Join other NWC readers in discussing this article.

Layer 7 routing may be intelligent and efficient, but having those smarts incurs latency. A slight pause, caused by delayed binding, occurs when the load balancer, XML switch or other content-aware device inspects traffic and decides where to route it. Say a load balancer receives a request for a specific Web page: It first determines which Web server needs to receive it, and then it forges a TCP connection with the server and "binds" the connection to the server.

These steps add a few milliseconds to response time, which may or may not be noticeable to the client. The good news is that Layer 7 devices minimize latency by routing traffic based only on a specific set of headers and the URI. However, some Layer 7 devices, such as F5 Networks' Big-IP, generate even more latency because they route traffic based on more specific information in the TCP payload, such as an HTTP header or data from an HTML form. The advantage is that these devices have more data to consult when deciding which server to use, so their routing decisions are more efficient (see "Major Changes for Big-IP").

A Layer 4 load balancer, meanwhile, does not generate this type of delay because it uses a less sophisticated decision-making process. It binds a TCP connection to the server immediately after it receives a SYN message from the client machine.

Á La Mode

You need to determine how and where a Layer 7 content networking device will fit into your network infrastructure. That entails choosing both the "mode" in which the content networking device is deployed--proxy or transparent--and the network topology.

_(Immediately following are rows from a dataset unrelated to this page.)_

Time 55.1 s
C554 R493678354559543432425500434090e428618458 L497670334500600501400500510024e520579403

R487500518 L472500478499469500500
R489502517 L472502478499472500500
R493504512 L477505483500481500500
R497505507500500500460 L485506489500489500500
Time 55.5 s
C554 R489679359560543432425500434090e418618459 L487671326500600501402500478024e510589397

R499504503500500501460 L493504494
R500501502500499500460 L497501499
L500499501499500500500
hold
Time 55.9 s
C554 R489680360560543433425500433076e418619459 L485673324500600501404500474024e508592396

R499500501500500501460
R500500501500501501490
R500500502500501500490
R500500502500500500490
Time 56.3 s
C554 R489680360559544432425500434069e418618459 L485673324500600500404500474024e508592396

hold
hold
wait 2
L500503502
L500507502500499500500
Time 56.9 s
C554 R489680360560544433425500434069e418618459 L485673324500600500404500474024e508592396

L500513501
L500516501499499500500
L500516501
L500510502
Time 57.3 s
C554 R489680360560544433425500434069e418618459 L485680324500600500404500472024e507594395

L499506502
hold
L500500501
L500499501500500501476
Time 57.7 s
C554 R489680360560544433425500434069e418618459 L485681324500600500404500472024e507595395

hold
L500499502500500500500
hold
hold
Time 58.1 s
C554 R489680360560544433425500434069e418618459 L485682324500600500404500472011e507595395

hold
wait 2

A proxy is an intermediary between two or more devices. When a content networking device is configured in proxy mode, all requests to a Web site or service go directly to it, and the device determines how to distribute the requests. When that same device is in transparent mode, it listens and only intercepts requests for the specific applications it's been configured to handle.

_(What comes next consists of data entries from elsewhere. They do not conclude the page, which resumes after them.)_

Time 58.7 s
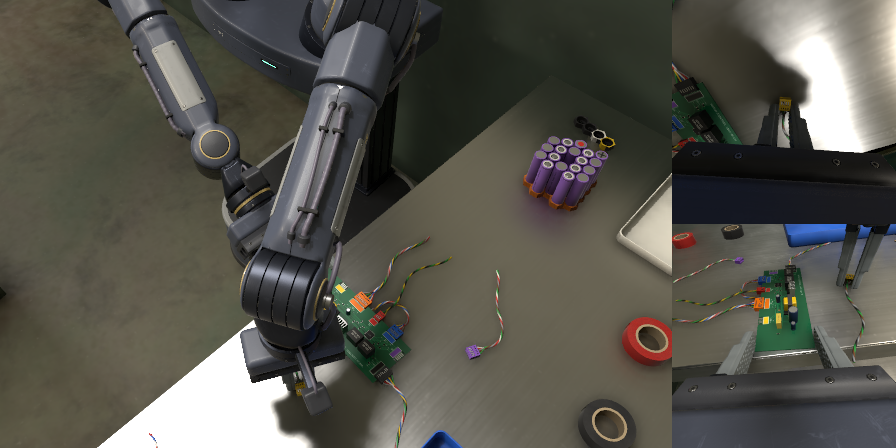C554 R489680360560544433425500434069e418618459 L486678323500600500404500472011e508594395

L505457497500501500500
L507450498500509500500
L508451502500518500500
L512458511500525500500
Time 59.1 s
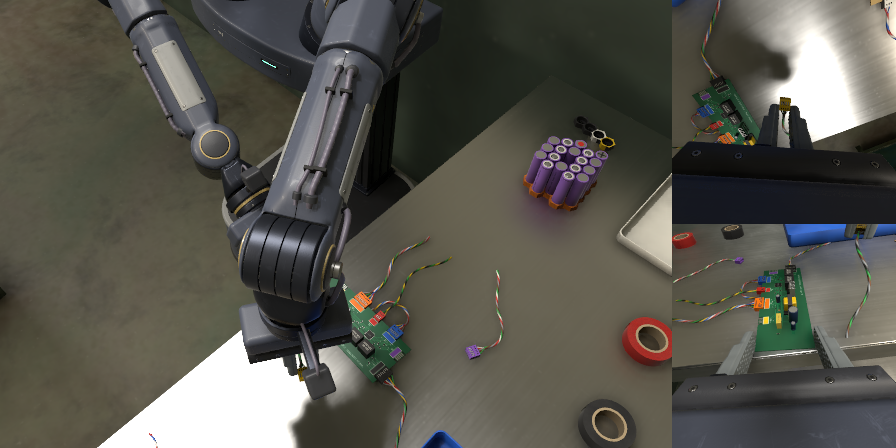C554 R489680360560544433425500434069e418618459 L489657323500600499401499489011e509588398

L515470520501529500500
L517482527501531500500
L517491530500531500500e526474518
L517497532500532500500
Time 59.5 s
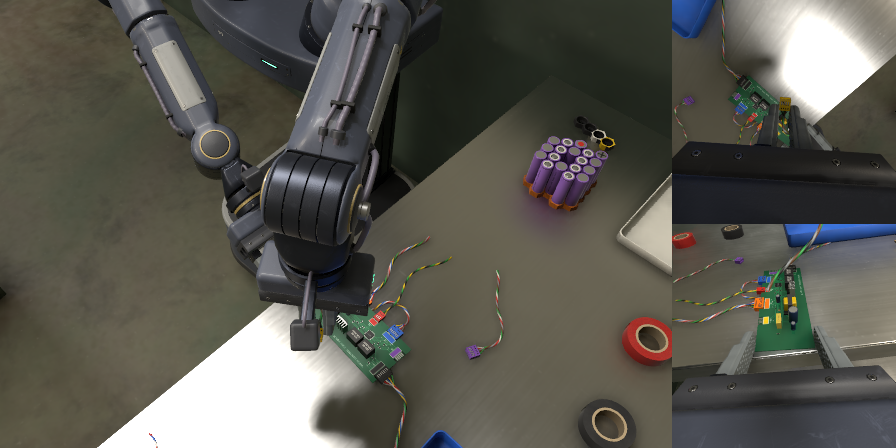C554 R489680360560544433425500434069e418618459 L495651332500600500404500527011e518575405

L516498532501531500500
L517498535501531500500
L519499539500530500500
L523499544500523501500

Proxy mode provides a single point of entry into your Web infrastructure, and it centralizes security and consolidates network logging. It has performance advantages over transparent mode in that it can keep open multiple TCP sessions to the servers. That way there's no latency from a second TCP handshake between the proxy device and each individual server in the farm.

Armed & Ready click to enlarge

Most load balancers and XML switches offer a proxy option. NetScaler's Request Switch 9000 Series devices, however, multiplex both HTTP and TCP in proxy mode, so they can process requests for content or services using HTTP 1.1 with existing TCP connections. That spreads HTTP requests across a number of connections.

Content networking devices usually have to be in proxy mode to process SSL sessions on the Web. A load balancer either decrypts the data itself or has a third-party product do it, so it can examine the traffic and make a routing decision. It then has to re-encrypt its response to the client's request with SSL. Some devices can do this in transparent mode, but that means more latency.

In transparent mode, the load balancer or other content networking device operates like the reverse Web cache, where a router redirects requests to a specific port (usually Port 80) or a specific port/IP address combination to a caching device. This is a less intrusive configuration than proxy mode because it requires little change to the network infrastructure.

The main difference between proxy and transparent mode is that in proxy mode the content networking device terminates the session, whereas the Web server terminates the session when the content networking device is in transparent mode. In both cases, the content networking device remains responsible for determining which Web server should fulfill the client request (see graphic "To Proxy or Not To Proxy").